Towards a Robust Soft Baby Robot With Rich Interaction Ability for Advanced Machine Learning Algorithms

• URL: http://arxiv.org/abs/2404.08093v1
• Date: Thu, 11 Apr 2024 19:15:45 GMT
• Title: Towards a Robust Soft Baby Robot With Rich Interaction Ability for Advanced Machine Learning Algorithms
• Authors: Mohannad Alhakami, Dylan R. Ashley, Joel Dunham, Francesco Faccio, Eric Feron, Jürgen Schmidhuber,
• Abstract summary: We build a robust, partially soft robotic limb with a large action space and rich sensory data stream from multiple cameras. As a proof of concept, we train two contemporary machine learning algorithms to perform a simple target-finding task.

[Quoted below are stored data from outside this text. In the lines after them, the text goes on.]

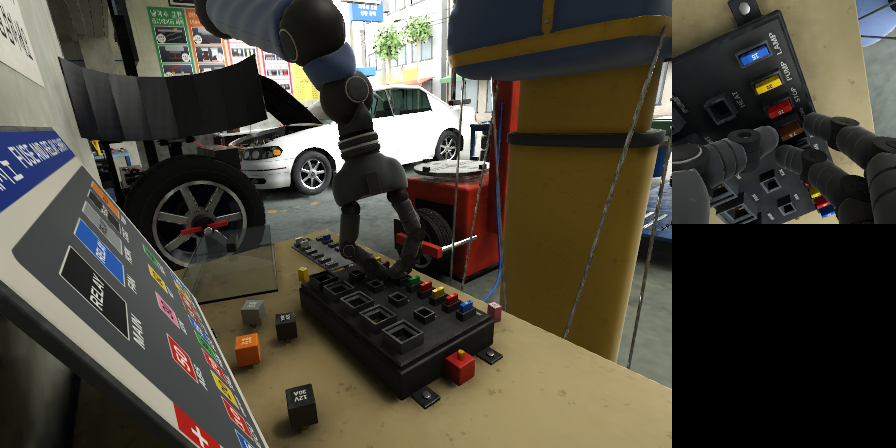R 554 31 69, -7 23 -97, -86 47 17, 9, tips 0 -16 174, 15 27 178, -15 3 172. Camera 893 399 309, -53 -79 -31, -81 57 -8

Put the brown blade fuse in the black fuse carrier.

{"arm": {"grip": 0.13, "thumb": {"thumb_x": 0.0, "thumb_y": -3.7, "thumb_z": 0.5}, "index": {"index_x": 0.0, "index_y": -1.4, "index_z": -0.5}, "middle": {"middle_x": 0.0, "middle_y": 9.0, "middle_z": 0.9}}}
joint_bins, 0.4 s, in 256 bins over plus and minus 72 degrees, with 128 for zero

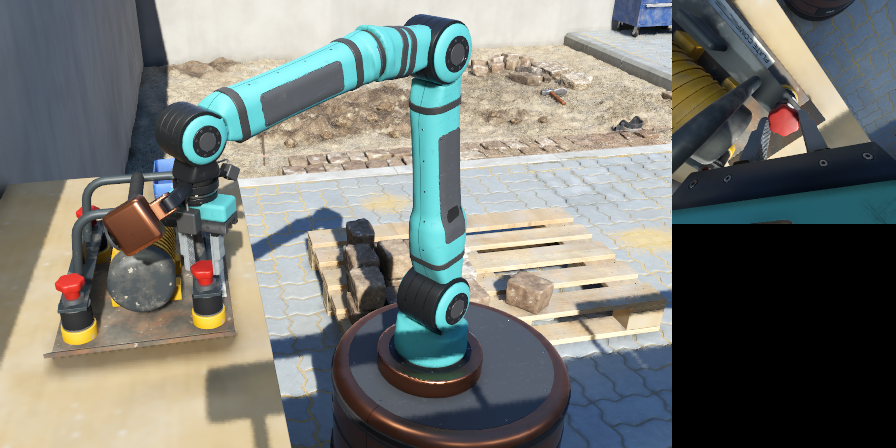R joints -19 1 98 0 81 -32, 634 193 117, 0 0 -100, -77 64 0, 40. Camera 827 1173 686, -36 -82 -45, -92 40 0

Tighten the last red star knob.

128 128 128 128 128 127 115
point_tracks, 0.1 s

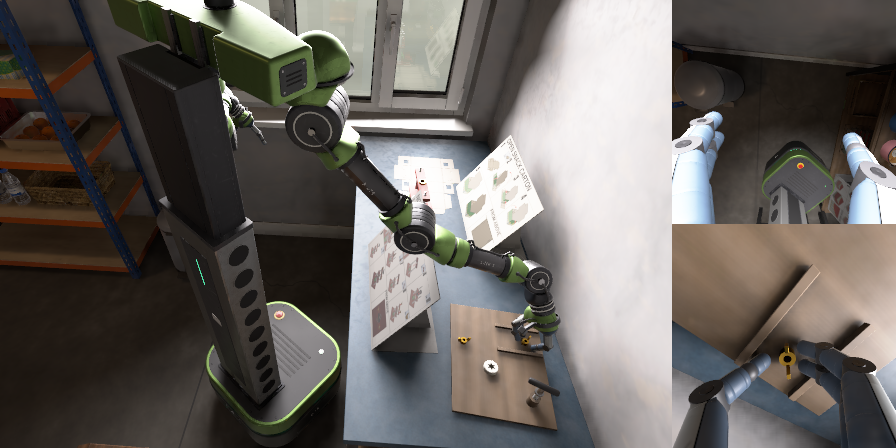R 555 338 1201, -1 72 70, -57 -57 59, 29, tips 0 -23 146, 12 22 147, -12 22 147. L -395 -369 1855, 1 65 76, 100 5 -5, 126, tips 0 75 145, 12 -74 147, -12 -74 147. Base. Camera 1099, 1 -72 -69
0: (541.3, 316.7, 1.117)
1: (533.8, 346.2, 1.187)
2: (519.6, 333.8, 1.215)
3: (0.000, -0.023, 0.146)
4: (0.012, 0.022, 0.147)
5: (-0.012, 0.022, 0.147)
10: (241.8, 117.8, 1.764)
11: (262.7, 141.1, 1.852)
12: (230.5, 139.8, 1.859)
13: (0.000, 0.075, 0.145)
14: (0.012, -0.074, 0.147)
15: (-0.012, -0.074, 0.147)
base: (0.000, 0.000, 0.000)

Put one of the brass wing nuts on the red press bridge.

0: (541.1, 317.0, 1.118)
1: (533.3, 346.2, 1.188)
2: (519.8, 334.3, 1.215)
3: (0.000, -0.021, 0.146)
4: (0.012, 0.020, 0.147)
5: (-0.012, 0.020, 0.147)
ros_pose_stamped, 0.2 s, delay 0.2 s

• Score: 25.85850890842541
• License: http://arxiv.org/licenses/nonexclusive-distrib/1.0/
• Abstract: Artificial intelligence has made great strides in many areas lately, yet it has had comparatively little success in general-use robotics. We believe one of the reasons for this is the disconnect between traditional robotic design and the properties needed for open-ended, creativity-based AI systems. To that end, we, taking selective inspiration from nature, build a robust, partially soft robotic limb with a large action space, rich sensory data stream from multiple cameras, and the ability to connect with others to enhance the action space and data stream. As a proof of concept, we train two contemporary machine learning algorithms to perform a simple target-finding task. Altogether, we believe that this design serves as a first step to building a robot tailor-made for achieving artificial general intelligence.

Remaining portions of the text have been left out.